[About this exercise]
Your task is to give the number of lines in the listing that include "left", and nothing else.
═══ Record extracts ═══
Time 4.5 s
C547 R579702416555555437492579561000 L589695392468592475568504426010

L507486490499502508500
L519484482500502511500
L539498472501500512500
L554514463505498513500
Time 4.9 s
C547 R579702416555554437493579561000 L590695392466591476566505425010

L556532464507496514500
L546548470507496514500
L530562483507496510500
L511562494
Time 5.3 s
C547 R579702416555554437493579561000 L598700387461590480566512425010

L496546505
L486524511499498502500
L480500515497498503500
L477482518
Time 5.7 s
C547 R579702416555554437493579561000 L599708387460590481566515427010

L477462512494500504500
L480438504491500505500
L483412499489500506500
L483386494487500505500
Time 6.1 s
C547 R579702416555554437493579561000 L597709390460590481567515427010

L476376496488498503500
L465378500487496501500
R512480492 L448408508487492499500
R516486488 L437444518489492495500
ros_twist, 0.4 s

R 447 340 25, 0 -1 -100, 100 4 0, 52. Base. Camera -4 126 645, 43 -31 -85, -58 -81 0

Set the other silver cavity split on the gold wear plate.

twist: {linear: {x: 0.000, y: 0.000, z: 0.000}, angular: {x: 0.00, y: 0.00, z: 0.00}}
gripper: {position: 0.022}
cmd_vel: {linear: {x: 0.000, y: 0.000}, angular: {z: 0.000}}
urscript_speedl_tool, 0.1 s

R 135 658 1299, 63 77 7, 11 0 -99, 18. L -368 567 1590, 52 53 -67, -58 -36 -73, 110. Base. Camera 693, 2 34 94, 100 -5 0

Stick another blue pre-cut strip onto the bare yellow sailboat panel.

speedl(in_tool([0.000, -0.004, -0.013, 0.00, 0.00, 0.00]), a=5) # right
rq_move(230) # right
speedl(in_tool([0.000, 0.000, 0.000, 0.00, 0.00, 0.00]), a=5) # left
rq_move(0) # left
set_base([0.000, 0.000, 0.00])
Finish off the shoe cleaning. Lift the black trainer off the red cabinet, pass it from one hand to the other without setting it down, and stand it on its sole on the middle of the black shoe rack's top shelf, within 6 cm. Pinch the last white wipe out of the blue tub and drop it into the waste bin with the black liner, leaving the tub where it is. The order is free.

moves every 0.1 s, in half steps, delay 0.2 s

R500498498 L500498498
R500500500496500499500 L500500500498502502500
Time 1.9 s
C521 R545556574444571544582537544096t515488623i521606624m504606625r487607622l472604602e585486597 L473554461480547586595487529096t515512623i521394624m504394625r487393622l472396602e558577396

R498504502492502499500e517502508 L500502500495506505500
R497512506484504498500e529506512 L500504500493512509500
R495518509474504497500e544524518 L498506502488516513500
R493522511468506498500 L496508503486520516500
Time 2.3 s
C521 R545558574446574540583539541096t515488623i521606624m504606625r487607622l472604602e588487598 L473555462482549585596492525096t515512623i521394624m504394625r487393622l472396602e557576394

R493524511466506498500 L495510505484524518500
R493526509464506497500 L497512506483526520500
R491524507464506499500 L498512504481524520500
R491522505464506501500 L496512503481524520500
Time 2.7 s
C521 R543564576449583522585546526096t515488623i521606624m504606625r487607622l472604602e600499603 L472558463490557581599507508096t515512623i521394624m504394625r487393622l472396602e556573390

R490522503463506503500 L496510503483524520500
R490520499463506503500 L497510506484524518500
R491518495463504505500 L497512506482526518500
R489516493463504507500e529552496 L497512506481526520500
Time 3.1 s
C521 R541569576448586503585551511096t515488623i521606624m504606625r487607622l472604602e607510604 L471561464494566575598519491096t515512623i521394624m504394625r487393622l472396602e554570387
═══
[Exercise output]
2